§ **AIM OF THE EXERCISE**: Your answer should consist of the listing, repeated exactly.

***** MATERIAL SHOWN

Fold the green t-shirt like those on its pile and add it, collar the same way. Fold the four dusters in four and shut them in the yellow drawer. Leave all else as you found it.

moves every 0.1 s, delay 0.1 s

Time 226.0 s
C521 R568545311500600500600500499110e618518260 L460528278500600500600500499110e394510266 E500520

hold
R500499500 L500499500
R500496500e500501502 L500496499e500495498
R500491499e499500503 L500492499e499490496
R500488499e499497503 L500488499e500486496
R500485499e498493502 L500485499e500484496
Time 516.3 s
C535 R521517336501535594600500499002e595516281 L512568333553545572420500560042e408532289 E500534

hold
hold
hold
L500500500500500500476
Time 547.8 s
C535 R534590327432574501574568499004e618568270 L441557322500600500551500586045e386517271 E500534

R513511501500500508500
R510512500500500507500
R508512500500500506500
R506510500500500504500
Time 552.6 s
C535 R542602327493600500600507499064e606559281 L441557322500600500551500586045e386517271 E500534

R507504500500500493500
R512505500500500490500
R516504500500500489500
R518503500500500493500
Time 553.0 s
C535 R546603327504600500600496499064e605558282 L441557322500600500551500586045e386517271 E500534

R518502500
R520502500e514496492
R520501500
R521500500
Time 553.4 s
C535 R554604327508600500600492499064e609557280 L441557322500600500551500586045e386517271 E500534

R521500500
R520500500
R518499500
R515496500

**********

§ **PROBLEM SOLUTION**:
Fold the green t-shirt like those on its pile and add it, collar the same way. Fold the four dusters in four and shut them in the yellow drawer. Leave all else as you found it.

moves every 0.1 s, delay 0.1 s

Time 226.0 s
C521 R568545311500600500600500499110e618518260 L460528278500600500600500499110e394510266 E500520

hold
R500499500 L500499500
R500496500e500501502 L500496499e500495498
R500491499e499500503 L500492499e499490496
R500488499e499497503 L500488499e500486496
R500485499e498493502 L500485499e500484496
Time 516.3 s
C535 R521517336501535594600500499002e595516281 L512568333553545572420500560042e408532289 E500534

hold
hold
hold
L500500500500500500476
Time 547.8 s
C535 R534590327432574501574568499004e618568270 L441557322500600500551500586045e386517271 E500534

R513511501500500508500
R510512500500500507500
R508512500500500506500
R506510500500500504500
Time 552.6 s
C535 R542602327493600500600507499064e606559281 L441557322500600500551500586045e386517271 E500534

R507504500500500493500
R512505500500500490500
R516504500500500489500
R518503500500500493500
Time 553.0 s
C535 R546603327504600500600496499064e605558282 L441557322500600500551500586045e386517271 E500534

R518502500
R520502500e514496492
R520501500
R521500500
Time 553.4 s
C535 R554604327508600500600492499064e609557280 L441557322500600500551500586045e386517271 E500534

R521500500
R520500500
R518499500
R515496500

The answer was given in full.